共同担保とは?共同担保目録について

共同担保とは?共同担保目録について

多額のローンやキャッシングを利用する場合、担保を求められることがあります。ローンの額によっては、不動産担保が必須となるケースも少なくありません。一口に担保といってもその種類はさまざま。比較的認知されている担保とは異なる「共同担保」もそのひとつです。そこで今回は、共同担保の基礎知識に加え、その担保を示す共同担保目録についてもご紹介しましょう。

 

共同担保って何?普通の担保との違いは?

一般的に知られる担保はひとつの債権に対し、ひとつの不動産を担保といて提示することになります。対する共同担保は、ひとつの債権に対して「複数の不動産」を担保するものにあたります。

そもそも、ローン契約やキャッシング契約は、契約内容に基づいて債務者(借り手)が債権者(貸し手)に返済していきます。もちろん、滞りなく返済を続けられるならば何も問題はありませんが、債権者は常に「債務者が返済を続けられなくなるリスク」を抱えているのです。何らかの理由で返済ができなくなり、結果として債権者側が損をするケースも少なくありません。

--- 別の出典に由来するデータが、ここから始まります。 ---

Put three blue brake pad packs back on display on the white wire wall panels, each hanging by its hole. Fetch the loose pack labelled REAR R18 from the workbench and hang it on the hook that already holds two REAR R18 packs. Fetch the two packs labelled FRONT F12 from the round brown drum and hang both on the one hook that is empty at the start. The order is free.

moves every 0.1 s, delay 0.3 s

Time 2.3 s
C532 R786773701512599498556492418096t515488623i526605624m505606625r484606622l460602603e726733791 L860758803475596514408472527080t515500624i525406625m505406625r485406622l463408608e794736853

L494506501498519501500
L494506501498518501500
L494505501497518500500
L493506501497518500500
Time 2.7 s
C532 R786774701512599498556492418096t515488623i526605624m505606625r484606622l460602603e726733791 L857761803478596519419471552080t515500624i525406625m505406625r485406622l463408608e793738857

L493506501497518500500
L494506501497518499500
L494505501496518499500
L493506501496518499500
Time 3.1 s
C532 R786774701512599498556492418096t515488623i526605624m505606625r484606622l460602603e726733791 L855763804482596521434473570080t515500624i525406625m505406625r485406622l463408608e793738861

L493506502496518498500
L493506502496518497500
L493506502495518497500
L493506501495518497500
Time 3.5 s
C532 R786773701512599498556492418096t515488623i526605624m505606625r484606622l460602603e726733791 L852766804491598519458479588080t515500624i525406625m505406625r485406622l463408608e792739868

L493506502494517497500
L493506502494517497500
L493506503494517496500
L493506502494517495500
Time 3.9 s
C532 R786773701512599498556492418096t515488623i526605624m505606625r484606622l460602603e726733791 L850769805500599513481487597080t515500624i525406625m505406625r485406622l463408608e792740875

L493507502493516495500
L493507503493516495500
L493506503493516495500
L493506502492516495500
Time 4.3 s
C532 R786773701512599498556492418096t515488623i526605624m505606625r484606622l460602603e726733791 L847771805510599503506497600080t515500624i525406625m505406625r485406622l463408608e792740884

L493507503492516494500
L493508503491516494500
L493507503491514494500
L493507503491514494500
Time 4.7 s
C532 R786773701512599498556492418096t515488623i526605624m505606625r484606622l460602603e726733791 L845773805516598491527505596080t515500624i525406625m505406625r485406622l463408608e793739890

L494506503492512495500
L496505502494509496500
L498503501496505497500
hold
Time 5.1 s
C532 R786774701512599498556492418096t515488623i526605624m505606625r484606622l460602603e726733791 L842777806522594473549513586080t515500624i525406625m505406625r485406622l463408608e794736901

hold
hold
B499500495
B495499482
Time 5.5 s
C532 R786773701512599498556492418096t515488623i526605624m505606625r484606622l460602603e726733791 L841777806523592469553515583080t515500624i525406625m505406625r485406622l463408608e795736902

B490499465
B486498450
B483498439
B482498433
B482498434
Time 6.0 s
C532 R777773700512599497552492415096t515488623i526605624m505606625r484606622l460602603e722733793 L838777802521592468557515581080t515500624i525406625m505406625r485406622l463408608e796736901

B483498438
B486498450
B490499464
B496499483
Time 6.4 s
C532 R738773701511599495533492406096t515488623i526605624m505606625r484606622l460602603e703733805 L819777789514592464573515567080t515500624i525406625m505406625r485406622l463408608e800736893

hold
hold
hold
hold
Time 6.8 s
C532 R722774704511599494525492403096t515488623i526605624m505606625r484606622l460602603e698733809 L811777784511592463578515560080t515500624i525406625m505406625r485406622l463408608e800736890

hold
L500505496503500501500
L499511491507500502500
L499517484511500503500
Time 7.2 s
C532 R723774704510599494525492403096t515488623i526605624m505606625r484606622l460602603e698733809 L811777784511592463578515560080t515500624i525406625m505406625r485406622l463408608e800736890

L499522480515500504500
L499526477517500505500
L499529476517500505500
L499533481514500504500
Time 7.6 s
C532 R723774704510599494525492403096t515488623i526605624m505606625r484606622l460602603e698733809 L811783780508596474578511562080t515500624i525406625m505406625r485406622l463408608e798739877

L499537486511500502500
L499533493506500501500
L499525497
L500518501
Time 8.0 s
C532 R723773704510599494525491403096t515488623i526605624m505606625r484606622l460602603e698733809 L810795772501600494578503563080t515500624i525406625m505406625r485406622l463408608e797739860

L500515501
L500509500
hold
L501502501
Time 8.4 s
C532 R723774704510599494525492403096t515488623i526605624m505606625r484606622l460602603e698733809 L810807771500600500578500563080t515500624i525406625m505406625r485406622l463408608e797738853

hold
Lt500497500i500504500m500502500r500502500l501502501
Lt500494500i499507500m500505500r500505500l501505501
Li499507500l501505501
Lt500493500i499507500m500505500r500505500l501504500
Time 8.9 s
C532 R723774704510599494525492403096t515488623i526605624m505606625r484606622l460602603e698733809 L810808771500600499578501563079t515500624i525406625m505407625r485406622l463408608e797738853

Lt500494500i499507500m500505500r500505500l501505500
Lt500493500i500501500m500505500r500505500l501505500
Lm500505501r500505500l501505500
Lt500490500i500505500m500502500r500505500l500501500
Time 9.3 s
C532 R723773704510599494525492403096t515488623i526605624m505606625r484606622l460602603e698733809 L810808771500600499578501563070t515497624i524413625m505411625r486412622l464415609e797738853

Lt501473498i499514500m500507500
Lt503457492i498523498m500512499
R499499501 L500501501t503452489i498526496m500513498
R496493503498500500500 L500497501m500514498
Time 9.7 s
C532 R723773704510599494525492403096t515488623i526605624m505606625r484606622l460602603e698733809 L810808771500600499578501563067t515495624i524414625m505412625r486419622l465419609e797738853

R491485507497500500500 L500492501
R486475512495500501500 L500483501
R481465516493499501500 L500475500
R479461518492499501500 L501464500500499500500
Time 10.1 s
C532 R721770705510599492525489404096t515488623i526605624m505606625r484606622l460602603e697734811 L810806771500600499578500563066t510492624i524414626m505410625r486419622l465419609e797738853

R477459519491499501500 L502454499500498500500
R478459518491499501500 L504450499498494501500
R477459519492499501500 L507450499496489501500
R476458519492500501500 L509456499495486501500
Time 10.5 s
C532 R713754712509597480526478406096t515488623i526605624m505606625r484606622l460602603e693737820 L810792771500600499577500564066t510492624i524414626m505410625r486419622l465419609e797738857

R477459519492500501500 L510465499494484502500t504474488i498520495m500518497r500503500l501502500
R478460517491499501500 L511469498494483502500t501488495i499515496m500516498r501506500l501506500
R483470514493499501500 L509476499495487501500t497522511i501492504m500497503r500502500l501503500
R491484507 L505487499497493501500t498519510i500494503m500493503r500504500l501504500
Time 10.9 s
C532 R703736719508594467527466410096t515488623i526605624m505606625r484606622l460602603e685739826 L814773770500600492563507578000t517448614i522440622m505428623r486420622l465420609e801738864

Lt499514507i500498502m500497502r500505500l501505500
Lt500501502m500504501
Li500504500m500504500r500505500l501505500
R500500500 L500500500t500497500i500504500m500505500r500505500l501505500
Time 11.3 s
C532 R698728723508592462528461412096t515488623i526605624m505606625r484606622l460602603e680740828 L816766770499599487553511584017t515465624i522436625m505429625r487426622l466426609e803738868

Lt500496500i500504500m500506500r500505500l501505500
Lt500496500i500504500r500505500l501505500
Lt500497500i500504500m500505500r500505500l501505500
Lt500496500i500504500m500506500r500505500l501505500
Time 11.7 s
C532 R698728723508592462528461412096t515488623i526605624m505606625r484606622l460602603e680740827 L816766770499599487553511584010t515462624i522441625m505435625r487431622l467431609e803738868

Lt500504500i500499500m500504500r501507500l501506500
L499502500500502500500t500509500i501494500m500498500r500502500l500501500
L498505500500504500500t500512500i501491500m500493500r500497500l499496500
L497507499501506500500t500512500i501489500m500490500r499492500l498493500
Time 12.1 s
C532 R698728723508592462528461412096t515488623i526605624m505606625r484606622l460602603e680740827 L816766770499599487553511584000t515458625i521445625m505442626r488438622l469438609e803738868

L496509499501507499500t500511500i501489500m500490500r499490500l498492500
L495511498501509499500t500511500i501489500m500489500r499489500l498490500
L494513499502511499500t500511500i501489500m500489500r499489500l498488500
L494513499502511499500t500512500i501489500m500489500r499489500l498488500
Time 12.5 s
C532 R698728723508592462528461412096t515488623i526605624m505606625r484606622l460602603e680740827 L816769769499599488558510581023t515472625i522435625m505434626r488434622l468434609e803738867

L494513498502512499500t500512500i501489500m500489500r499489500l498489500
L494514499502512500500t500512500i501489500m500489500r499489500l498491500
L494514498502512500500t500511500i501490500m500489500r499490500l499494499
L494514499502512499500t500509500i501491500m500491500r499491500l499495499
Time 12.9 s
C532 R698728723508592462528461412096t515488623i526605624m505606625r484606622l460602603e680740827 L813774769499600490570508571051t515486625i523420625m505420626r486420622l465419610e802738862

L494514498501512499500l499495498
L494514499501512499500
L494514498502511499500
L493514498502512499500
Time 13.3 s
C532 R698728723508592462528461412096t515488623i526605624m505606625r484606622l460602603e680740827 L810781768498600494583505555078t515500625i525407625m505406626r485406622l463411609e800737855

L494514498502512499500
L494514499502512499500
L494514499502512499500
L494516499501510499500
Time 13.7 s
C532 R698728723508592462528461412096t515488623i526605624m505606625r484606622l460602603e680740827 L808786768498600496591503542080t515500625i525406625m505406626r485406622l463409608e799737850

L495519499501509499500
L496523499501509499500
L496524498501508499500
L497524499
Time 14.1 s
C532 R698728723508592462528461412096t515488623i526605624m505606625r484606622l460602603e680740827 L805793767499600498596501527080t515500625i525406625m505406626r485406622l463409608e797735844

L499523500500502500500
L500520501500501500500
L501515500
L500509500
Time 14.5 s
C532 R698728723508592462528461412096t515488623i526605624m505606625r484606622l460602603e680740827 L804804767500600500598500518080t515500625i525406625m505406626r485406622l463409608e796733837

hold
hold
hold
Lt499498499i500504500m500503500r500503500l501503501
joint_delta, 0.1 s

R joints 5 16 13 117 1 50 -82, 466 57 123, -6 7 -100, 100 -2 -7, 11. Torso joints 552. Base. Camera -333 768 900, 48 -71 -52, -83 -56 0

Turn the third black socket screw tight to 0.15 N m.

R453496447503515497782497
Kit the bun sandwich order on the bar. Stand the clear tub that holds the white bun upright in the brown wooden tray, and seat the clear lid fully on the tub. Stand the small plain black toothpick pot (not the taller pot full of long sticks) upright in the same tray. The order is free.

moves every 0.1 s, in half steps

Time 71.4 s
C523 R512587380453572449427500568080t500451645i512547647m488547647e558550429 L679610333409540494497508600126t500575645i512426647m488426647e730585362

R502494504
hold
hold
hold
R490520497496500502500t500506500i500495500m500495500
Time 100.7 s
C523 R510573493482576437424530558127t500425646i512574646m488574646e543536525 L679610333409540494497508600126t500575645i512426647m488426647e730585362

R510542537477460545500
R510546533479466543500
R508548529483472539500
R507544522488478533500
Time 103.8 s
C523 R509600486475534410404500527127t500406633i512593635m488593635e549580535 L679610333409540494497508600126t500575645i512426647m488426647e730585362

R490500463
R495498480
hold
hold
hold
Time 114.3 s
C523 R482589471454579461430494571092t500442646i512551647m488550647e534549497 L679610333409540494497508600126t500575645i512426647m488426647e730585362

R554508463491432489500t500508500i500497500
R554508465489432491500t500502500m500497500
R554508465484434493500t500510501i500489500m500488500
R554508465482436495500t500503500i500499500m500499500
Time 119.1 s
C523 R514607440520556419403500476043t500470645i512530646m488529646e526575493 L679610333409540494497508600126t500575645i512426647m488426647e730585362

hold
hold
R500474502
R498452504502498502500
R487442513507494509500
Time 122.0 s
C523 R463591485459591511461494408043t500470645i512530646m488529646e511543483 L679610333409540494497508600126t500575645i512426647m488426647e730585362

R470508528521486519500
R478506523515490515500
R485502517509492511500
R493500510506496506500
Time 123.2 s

担保はそのリスクに対する備えとなります。不動産などの債権(借りているお金)同等の価値をもつ財産を提示します。もし、債務者が返済できなくなってしまった場合、この担保を差し押さえて損失補填します。

借入額が大きい場合、その額に見合った価値の担保が必要です。仮に1000万円の担保が必要であるにも関わらず、保有している不動産が800万円の価値しかない場合、契約は成立しません。そこで、別の不動産に200万の価値があれば、共同担保にすることで借入が認められるのです。

債権者側からしても共同担保にはリスク分散などのメリットがあります。不動産担保は価格変動が激しく、長期のローン契約になると価値を維持できないケースがあるのです。また、債権の支払い中に災害などに遭って消失すれば差押えもできません。共同担保によるリスク分散が有効となるわけです。

ただし、共同担保には複数の不動産担保を失うリスクがあります。加えて担保にできる不動産の数が減れば、今後他の借入が困難となるケースも少なくありません。債務者の視点からすると、いくつかのデメリットがありますので覚えておきましょう。

 

共同担保目録とは?どうやって作るもの?

共同担保でローン契約を交わす場合、共同担保目録を作る必要があります。この共同担保目録とは、文字通り「担保の内容をまとめた文章」のことです。この共同担保目録は自身で作成するものではありません。法務局または地方法務局の長に指定された登記官が作成を担います。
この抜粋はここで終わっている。